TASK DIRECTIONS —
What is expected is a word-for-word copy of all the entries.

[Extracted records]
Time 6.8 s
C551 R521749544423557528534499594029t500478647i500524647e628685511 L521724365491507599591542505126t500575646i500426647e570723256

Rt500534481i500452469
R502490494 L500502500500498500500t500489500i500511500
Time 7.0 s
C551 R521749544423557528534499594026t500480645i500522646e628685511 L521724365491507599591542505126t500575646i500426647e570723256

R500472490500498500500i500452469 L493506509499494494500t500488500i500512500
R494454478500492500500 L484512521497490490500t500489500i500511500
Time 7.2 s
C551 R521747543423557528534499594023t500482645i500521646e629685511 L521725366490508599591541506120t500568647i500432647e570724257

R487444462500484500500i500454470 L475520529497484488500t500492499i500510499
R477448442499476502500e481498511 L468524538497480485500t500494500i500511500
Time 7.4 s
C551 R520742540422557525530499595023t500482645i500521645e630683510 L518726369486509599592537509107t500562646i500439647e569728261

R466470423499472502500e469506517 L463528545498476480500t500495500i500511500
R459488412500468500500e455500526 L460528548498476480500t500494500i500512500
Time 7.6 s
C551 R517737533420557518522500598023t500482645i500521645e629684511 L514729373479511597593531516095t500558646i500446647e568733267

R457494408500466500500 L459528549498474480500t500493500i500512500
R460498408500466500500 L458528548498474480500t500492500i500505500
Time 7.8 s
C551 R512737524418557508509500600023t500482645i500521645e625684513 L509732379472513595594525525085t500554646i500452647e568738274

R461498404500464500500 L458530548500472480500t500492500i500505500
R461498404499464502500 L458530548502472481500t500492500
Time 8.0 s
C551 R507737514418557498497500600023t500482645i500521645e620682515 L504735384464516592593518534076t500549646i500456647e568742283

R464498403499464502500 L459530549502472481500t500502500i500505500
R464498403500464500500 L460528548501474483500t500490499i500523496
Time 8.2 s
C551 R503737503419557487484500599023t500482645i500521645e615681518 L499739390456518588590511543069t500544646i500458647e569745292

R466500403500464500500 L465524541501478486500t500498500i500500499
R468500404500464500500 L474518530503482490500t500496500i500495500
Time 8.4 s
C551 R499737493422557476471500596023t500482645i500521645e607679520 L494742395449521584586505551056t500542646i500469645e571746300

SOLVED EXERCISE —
Time 6.8 s
C551 R521749544423557528534499594029t500478647i500524647e628685511 L521724365491507599591542505126t500575646i500426647e570723256

Rt500534481i500452469
R502490494 L500502500500498500500t500489500i500511500
Time 7.0 s
C551 R521749544423557528534499594026t500480645i500522646e628685511 L521724365491507599591542505126t500575646i500426647e570723256

R500472490500498500500i500452469 L493506509499494494500t500488500i500512500
R494454478500492500500 L484512521497490490500t500489500i500511500
Time 7.2 s
C551 R521747543423557528534499594023t500482645i500521646e629685511 L521725366490508599591541506120t500568647i500432647e570724257

R487444462500484500500i500454470 L475520529497484488500t500492499i500510499
R477448442499476502500e481498511 L468524538497480485500t500494500i500511500
Time 7.4 s
C551 R520742540422557525530499595023t500482645i500521645e630683510 L518726369486509599592537509107t500562646i500439647e569728261

R466470423499472502500e469506517 L463528545498476480500t500495500i500511500
R459488412500468500500e455500526 L460528548498476480500t500494500i500512500
Time 7.6 s
C551 R517737533420557518522500598023t500482645i500521645e629684511 L514729373479511597593531516095t500558646i500446647e568733267

R457494408500466500500 L459528549498474480500t500493500i500512500
R460498408500466500500 L458528548498474480500t500492500i500505500
Time 7.8 s
C551 R512737524418557508509500600023t500482645i500521645e625684513 L509732379472513595594525525085t500554646i500452647e568738274

R461498404500464500500 L458530548500472480500t500492500i500505500
R461498404499464502500 L458530548502472481500t500492500
Time 8.0 s
C551 R507737514418557498497500600023t500482645i500521645e620682515 L504735384464516592593518534076t500549646i500456647e568742283

R464498403499464502500 L459530549502472481500t500502500i500505500
R464498403500464500500 L460528548501474483500t500490499i500523496
Time 8.2 s
C551 R503737503419557487484500599023t500482645i500521645e615681518 L499739390456518588590511543069t500544646i500458647e569745292

R466500403500464500500 L465524541501478486500t500498500i500500499
R468500404500464500500 L474518530503482490500t500496500i500495500
Time 8.4 s
C551 R499737493422557476471500596023t500482645i500521645e607679520 L494742395449521584586505551056t500542646i500469645e571746300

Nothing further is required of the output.